Ipsos Public Affairs surveyed 1,001 Canadians online from March 20 to 23 and the results suggest more Canadians are moving away from formal religions.
About 51 per cent of Canadians polled by Ipsos Public Affairs agreed that “religion does more harm in the world than good.” That’s a seven-point increase from a similar questionnaire that was conducted in 2011.
“A couple of points of shift is not a big deal because that’s all in margin of error, but when we have changes of seven points in six years ... that’s a significant shift,” said Sean Simpson, vice-president of Ipsos Public Affairs.
Simpson told The Catholic Register that in a technological age where information is so easily accessed, Canadians have a “higher sensitivity” to news of religious radicals committing acts of violence and terrorism.
He also attributed this shift in public perception to the growing secularization of Western culture.
“If you go further along in the study, only 22 per cent feel that it’s important to their political thinking,” said Simpson. “And it’s only 29 per cent among Catholics, which means that seven in 10 Catholics say it’s not important to their political thinking. They are likely not supporting political parties based on those traditional values.”
However, Reginald Bibby, a sociologist at the University of Lethbridge who studies religion trends with the Angus Reid Institute, says Canadians are much more complex that the survey reveals.
“By our standards, in terms of sociology of religion, all I’m saying is Ipsos has very loose items,” he said. “That item about religion doing more harm than good ... our figure was 51 per cent positive on that, so virtually the same figure.”
Bibby explains that 51 per cent in either direction should be largely understood as a 50/50 split and Canadians have been split on this particular statement for many years.

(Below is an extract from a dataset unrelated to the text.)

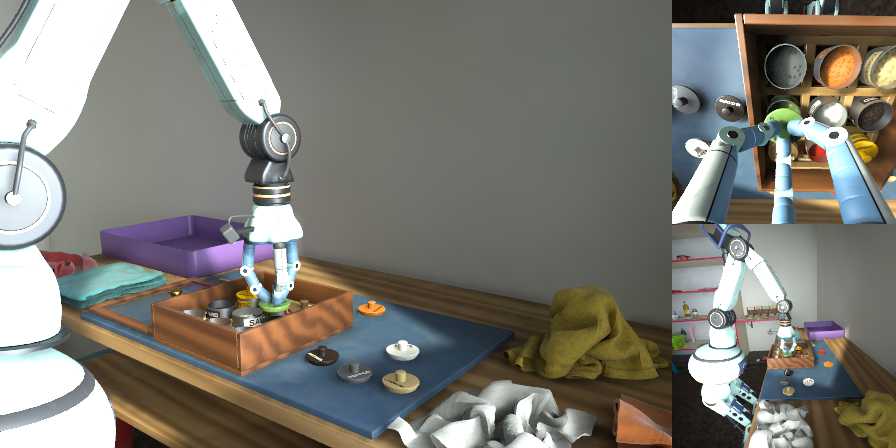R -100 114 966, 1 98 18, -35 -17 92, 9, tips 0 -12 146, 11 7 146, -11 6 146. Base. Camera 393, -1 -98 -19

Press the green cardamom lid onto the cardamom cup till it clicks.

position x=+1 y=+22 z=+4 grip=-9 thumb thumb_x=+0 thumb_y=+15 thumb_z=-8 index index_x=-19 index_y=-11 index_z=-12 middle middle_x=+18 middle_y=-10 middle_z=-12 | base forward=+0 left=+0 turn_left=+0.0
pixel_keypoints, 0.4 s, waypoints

Bibby’s data comes fromresearch for a book he published in April called Resilient Gods.
In his research of data dating back to 1975, he found that a “solid core” of 30 per cent view religion as a central part of their lives. Another 30 per cent reject religion, while the remaining 40 per cent are somewhere in the middle.
Bibby said that depending on any number of social and cultural factors, these groups would shift slightly over the years. However, he believes religion is here to stay. With a steady increase in immigration, Bibby said the “pro-religious core” in Canada is assured for the foreseeable future.
“Frankly, we’ve been asking these same questions for years,” said Bibby. “It’s one of the frustrating things as an academic when you’re doing research on stuff like this, you have to meet all kinds of standards, and it’s slow and there’s a review board. .. but then you come along and see a few poll items and the media jump all over it like it’s some big finding.”
Bibby said that comparing data from 2011 to 2017 is much too short a time frame to fully understand the direction in which Canadian perception on religion is going.
“If you had asked that question in 2001, you know what you’d be expecting, especially after 9/11,” said Bibby. “Had they done the survey in 2001, now that would be noteworthy.